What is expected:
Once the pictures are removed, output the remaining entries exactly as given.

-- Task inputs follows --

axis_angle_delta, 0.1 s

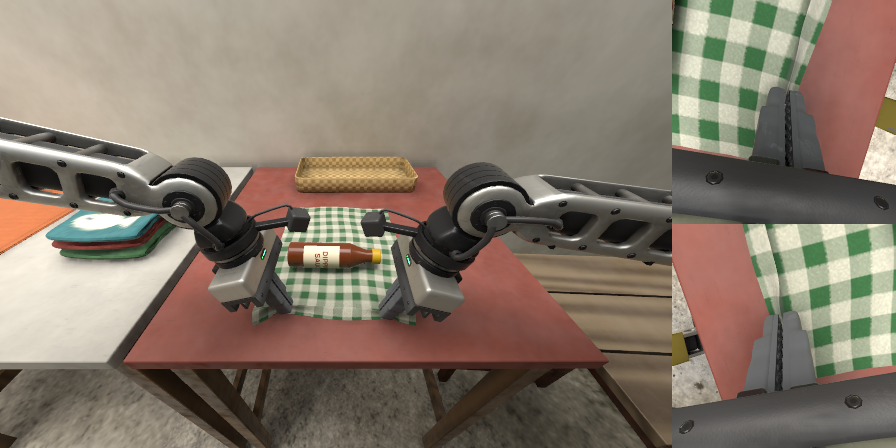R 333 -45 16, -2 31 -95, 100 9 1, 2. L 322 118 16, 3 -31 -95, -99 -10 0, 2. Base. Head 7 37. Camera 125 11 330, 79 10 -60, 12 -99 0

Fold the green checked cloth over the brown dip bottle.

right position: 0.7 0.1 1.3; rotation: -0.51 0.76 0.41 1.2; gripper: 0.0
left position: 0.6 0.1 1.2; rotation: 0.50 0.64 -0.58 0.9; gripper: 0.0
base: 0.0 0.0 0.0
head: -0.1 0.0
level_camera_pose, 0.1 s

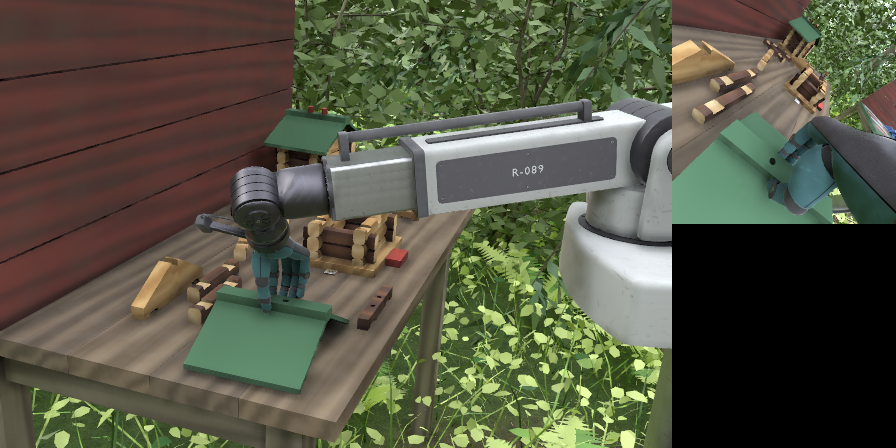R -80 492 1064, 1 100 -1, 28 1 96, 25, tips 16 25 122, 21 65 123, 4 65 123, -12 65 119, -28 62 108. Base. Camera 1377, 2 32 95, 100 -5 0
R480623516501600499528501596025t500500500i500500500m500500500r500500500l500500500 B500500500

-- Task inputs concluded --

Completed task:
axis_angle_delta, 0.1 s

R 333 -45 16, -2 31 -95, 100 9 1, 2. L 322 118 16, 3 -31 -95, -99 -10 0, 2. Base. Head 7 37. Camera 125 11 330, 79 10 -60, 12 -99 0

Fold the green checked cloth over the brown dip bottle.

right position: 0.7 0.1 1.3; rotation: -0.51 0.76 0.41 1.2; gripper: 0.0
left position: 0.6 0.1 1.2; rotation: 0.50 0.64 -0.58 0.9; gripper: 0.0
base: 0.0 0.0 0.0
head: -0.1 0.0
level_camera_pose, 0.1 s

R -80 492 1064, 1 100 -1, 28 1 96, 25, tips 16 25 122, 21 65 123, 4 65 123, -12 65 119, -28 62 108. Base. Camera 1377, 2 32 95, 100 -5 0
R480623516501600499528501596025t500500500i500500500m500500500r500500500l500500500 B500500500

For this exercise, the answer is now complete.